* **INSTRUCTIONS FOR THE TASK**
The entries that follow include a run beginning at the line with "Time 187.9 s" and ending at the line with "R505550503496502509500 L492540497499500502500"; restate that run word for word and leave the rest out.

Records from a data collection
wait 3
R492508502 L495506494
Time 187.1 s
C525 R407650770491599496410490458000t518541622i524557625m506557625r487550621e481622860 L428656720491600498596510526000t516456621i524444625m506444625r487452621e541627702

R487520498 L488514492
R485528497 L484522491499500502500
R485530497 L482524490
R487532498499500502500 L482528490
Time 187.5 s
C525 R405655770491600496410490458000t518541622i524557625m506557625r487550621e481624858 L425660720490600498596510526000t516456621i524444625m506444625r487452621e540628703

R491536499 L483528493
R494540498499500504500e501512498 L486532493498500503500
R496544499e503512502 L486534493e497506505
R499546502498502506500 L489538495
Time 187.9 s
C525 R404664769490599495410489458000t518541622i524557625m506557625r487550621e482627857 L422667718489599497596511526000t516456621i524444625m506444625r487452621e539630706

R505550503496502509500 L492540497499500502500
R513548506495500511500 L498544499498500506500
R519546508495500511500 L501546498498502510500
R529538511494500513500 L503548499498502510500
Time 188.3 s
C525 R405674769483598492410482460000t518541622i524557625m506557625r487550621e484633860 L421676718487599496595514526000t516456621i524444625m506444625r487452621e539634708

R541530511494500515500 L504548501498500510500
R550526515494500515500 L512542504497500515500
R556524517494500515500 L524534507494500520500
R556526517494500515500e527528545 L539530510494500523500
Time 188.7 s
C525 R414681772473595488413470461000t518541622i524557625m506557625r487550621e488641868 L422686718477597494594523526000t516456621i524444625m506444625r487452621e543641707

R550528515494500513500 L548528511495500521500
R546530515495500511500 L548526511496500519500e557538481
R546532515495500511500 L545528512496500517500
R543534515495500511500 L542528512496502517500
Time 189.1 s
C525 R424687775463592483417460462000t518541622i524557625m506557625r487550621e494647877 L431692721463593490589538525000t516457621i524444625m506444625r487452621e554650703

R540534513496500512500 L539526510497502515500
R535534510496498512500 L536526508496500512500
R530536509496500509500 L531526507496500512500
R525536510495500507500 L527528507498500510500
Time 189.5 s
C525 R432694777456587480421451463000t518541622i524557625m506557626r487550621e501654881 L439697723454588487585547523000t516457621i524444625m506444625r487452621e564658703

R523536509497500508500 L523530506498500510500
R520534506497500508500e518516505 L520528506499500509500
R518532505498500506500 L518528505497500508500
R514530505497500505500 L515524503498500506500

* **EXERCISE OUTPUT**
Time 187.9 s
C525 R404664769490599495410489458000t518541622i524557625m506557625r487550621e482627857 L422667718489599497596511526000t516456621i524444625m506444625r487452621e539630706

R505550503496502509500 L492540497499500502500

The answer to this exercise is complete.